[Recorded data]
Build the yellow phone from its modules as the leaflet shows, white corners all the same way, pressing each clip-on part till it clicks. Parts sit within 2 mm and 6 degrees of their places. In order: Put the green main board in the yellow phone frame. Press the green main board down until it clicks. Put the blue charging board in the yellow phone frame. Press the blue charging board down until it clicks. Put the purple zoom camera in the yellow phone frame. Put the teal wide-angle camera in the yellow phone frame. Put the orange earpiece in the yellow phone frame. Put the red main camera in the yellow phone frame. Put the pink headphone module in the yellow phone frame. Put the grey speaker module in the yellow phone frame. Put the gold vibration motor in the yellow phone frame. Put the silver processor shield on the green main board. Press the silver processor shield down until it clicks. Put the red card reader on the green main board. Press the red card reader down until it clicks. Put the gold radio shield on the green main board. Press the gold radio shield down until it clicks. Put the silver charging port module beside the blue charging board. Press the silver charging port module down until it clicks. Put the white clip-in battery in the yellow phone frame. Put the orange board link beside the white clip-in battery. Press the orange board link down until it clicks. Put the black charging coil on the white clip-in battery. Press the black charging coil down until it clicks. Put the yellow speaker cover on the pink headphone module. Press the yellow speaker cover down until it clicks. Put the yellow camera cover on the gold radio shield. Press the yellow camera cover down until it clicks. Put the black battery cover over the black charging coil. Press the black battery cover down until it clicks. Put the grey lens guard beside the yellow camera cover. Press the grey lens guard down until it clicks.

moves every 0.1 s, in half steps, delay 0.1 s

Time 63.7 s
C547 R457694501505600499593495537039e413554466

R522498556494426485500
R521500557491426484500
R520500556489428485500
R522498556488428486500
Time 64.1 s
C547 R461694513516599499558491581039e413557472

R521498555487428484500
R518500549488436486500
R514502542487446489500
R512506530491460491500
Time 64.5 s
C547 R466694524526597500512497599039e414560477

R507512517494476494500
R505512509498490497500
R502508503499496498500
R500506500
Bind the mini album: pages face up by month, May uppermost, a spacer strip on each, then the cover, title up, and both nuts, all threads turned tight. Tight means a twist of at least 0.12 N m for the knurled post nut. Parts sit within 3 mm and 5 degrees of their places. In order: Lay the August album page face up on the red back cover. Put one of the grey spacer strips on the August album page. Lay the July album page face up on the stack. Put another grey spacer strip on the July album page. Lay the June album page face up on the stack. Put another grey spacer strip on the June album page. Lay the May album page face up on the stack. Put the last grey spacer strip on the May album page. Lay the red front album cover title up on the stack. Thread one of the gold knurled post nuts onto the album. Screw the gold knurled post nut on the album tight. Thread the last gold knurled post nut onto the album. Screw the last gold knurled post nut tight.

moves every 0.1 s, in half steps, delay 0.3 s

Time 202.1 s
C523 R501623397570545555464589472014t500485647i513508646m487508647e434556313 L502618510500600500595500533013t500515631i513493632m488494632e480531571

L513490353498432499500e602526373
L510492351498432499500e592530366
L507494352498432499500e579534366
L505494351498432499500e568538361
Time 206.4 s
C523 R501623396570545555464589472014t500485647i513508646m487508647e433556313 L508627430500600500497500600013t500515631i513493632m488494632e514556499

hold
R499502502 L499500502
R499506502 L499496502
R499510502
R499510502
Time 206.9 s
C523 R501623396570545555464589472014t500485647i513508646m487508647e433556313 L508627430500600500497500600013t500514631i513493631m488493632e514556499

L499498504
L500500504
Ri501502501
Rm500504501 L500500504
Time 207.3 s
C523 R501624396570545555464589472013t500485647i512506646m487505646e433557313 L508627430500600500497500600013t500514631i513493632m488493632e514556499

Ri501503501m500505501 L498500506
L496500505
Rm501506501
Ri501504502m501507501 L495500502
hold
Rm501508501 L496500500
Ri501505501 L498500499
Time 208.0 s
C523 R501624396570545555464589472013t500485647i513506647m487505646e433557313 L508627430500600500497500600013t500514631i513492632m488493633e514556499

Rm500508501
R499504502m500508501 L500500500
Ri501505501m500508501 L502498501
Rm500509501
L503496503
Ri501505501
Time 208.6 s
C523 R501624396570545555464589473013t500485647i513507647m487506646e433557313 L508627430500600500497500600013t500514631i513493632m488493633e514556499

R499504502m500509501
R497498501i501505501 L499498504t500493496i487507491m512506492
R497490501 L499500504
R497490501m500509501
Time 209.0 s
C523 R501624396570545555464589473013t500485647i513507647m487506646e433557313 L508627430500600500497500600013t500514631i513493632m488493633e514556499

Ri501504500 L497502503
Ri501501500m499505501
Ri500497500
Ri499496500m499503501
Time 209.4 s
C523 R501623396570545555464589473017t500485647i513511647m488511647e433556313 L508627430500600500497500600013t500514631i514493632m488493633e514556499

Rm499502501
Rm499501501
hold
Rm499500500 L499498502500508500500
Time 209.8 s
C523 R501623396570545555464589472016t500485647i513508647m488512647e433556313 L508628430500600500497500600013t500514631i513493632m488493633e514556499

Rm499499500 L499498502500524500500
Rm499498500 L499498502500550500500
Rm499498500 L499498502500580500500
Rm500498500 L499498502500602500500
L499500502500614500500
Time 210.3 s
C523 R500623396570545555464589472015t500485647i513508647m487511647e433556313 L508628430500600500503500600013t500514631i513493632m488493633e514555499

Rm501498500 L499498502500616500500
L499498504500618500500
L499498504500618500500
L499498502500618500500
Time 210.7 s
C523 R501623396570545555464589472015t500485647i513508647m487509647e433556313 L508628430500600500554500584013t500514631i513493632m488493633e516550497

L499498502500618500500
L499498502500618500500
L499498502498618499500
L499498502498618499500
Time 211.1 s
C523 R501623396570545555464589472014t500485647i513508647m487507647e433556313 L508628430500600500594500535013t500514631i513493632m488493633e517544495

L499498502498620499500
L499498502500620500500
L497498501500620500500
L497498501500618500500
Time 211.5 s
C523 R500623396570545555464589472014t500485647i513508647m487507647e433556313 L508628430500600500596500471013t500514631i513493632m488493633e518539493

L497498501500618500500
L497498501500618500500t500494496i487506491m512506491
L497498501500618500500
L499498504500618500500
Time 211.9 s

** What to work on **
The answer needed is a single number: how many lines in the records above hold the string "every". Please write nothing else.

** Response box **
2